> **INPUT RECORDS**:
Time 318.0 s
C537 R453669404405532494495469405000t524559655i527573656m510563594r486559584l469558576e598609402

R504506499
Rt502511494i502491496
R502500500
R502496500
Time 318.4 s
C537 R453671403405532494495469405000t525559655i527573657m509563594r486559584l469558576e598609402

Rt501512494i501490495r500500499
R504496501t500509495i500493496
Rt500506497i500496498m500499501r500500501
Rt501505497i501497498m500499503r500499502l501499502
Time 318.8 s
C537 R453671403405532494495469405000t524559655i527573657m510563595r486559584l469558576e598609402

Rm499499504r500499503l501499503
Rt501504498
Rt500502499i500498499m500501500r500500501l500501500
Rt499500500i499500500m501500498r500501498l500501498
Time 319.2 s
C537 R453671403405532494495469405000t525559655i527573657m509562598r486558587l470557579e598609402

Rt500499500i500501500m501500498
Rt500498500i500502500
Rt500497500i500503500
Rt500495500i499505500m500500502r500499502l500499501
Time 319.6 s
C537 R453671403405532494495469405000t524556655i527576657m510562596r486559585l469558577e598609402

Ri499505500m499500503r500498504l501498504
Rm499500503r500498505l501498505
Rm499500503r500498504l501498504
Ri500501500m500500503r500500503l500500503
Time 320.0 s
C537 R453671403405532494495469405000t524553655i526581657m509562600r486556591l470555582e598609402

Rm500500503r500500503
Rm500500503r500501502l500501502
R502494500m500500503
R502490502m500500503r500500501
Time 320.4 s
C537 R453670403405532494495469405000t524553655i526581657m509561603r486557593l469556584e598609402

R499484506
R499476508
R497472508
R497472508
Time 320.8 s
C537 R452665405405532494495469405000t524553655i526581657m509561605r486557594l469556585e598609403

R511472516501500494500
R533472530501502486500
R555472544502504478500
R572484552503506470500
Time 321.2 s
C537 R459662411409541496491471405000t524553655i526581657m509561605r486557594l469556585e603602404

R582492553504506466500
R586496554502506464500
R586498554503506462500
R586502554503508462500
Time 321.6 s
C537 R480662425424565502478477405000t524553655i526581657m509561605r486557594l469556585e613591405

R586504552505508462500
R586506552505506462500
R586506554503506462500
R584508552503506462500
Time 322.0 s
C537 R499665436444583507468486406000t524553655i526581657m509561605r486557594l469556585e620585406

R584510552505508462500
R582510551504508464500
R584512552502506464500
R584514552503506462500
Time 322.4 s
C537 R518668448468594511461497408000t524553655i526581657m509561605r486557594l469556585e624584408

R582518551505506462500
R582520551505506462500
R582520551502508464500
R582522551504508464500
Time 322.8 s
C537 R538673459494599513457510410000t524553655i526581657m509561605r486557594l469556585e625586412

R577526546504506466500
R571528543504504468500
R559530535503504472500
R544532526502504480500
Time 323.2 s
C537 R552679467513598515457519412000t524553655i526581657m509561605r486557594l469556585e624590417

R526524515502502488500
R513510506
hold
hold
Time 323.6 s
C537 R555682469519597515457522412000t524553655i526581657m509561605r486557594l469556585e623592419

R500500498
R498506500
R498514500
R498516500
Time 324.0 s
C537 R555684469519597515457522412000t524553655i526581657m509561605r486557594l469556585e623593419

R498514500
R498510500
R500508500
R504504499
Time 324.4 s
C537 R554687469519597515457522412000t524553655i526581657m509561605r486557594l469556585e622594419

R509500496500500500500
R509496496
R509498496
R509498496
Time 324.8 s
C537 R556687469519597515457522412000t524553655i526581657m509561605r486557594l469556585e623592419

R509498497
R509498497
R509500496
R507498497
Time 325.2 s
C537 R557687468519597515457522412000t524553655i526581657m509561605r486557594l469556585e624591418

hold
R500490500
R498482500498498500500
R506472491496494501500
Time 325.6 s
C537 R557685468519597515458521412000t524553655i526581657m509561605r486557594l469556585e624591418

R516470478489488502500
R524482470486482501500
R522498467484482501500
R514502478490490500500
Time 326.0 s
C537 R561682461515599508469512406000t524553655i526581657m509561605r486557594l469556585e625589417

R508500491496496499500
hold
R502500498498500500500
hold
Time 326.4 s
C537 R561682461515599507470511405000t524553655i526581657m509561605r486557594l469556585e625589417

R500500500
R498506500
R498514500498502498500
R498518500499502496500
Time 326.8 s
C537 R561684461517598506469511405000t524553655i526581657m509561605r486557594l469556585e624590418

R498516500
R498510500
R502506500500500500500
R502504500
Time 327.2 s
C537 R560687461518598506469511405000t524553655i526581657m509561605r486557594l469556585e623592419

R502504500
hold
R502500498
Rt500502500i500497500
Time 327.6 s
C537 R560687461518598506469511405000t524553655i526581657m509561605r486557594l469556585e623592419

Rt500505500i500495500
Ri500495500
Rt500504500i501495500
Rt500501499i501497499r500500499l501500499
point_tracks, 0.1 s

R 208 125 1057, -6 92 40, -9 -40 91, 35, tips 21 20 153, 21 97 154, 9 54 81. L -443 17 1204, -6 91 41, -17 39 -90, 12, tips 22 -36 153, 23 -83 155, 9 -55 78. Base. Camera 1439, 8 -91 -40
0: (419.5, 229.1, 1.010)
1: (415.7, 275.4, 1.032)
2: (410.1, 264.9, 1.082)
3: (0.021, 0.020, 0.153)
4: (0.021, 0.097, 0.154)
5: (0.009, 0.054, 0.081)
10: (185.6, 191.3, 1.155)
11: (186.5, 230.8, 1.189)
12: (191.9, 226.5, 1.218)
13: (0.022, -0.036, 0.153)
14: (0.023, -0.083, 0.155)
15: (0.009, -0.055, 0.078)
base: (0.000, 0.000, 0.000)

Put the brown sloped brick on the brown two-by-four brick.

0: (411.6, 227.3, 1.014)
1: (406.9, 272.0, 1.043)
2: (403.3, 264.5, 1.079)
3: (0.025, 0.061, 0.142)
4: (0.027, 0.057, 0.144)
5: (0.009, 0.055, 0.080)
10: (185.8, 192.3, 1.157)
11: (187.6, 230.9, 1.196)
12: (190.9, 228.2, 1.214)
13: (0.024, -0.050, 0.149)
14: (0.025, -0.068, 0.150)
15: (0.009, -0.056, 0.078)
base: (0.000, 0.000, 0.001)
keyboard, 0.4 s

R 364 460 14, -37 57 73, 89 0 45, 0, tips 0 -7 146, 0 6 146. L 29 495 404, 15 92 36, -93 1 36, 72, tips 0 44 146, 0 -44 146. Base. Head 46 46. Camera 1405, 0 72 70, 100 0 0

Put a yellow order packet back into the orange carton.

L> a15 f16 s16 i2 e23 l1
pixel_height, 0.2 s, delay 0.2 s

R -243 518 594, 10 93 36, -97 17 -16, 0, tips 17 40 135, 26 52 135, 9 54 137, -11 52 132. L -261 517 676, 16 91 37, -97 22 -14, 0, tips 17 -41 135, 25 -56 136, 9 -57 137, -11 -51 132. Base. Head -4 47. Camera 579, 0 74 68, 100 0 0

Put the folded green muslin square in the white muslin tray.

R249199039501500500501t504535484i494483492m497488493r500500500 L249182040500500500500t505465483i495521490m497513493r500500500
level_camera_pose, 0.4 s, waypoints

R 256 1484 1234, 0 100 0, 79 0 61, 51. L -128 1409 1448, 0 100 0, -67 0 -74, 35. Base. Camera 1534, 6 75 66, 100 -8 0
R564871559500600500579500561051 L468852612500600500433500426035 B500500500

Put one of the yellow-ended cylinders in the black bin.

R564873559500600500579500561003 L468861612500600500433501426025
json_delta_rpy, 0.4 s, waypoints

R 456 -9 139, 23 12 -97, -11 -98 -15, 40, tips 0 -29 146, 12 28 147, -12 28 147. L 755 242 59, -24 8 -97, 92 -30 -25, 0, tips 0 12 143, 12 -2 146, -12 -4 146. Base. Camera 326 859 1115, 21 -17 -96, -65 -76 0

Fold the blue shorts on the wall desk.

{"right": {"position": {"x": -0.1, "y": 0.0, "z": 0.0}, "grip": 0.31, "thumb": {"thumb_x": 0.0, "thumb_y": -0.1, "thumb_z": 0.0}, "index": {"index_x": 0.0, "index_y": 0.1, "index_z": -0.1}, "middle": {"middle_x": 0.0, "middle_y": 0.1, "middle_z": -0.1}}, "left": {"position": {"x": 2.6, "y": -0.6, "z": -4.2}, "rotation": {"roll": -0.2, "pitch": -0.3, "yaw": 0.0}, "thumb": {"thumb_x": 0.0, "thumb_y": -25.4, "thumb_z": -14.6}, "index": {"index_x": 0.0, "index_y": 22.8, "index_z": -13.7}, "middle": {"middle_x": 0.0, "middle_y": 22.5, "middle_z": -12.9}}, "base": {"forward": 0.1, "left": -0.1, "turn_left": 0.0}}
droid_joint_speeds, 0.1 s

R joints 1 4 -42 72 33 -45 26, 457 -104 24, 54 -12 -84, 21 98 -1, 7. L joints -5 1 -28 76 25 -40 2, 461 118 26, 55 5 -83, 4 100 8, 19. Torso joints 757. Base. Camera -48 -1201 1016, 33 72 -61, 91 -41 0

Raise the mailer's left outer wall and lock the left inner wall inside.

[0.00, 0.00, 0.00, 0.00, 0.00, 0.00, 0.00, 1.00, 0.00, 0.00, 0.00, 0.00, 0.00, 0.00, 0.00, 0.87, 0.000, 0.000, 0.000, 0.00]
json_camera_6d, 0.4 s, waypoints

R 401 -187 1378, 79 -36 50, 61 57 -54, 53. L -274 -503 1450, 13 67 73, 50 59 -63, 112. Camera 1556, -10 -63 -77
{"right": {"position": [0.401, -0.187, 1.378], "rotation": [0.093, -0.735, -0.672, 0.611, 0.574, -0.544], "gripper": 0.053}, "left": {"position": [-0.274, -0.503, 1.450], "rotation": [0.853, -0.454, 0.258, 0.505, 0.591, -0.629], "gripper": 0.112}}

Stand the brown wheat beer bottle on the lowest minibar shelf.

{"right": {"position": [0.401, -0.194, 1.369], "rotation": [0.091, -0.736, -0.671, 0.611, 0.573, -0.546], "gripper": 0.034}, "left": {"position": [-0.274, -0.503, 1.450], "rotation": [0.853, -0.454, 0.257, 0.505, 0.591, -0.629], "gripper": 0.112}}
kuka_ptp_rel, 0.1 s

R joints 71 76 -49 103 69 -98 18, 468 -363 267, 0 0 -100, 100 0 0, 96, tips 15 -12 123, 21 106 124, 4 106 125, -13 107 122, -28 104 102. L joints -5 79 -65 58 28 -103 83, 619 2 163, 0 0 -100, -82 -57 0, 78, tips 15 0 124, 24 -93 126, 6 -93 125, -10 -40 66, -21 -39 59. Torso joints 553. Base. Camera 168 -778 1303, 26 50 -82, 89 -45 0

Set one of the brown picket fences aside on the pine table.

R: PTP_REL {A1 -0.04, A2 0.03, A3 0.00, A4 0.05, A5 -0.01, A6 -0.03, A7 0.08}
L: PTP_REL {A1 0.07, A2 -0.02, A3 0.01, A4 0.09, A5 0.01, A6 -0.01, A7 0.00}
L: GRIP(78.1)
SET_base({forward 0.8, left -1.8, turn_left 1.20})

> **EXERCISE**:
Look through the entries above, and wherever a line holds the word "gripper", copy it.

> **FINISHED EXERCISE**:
{"right": {"position": [0.401, -0.187, 1.378], "rotation": [0.093, -0.735, -0.672, 0.611, 0.574, -0.544], "gripper": 0.053}, "left": {"position": [-0.274, -0.503, 1.450], "rotation": [0.853, -0.454, 0.258, 0.505, 0.591, -0.629], "gripper": 0.112}}
{"right": {"position": [0.401, -0.194, 1.369], "rotation": [0.091, -0.736, -0.671, 0.611, 0.573, -0.546], "gripper": 0.034}, "left": {"position": [-0.274, -0.503, 1.450], "rotation": [0.853, -0.454, 0.257, 0.505, 0.591, -0.629], "gripper": 0.112}}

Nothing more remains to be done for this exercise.